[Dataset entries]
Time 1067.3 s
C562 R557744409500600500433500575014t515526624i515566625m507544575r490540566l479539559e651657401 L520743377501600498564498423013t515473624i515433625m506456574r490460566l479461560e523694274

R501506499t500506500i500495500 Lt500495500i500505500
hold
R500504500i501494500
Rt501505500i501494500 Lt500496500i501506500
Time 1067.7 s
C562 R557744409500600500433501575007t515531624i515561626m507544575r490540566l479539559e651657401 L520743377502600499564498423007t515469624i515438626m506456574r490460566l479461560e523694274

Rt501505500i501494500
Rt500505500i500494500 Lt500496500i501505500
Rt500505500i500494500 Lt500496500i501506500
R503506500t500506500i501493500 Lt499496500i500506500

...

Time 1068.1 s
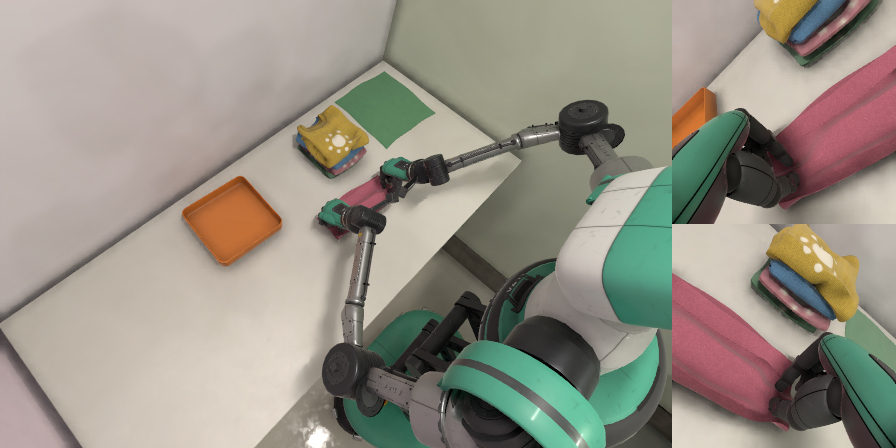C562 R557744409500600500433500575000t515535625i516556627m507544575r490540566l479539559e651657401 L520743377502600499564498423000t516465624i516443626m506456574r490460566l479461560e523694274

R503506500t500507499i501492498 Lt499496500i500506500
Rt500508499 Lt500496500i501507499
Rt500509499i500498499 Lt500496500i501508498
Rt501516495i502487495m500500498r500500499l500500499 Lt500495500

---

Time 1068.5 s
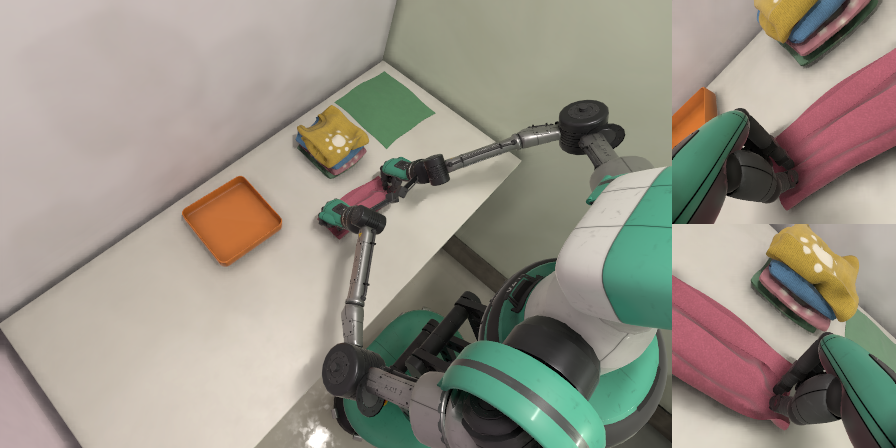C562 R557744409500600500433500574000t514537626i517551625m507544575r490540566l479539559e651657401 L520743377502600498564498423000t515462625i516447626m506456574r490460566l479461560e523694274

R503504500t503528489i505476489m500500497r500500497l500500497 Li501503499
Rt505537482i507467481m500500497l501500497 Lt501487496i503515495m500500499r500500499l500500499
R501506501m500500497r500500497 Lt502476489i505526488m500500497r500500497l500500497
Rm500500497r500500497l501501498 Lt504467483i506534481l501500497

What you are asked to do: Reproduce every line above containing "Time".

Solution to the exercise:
Time 1067.3 s
Time 1067.7 s
Time 1068.1 s
Time 1068.5 s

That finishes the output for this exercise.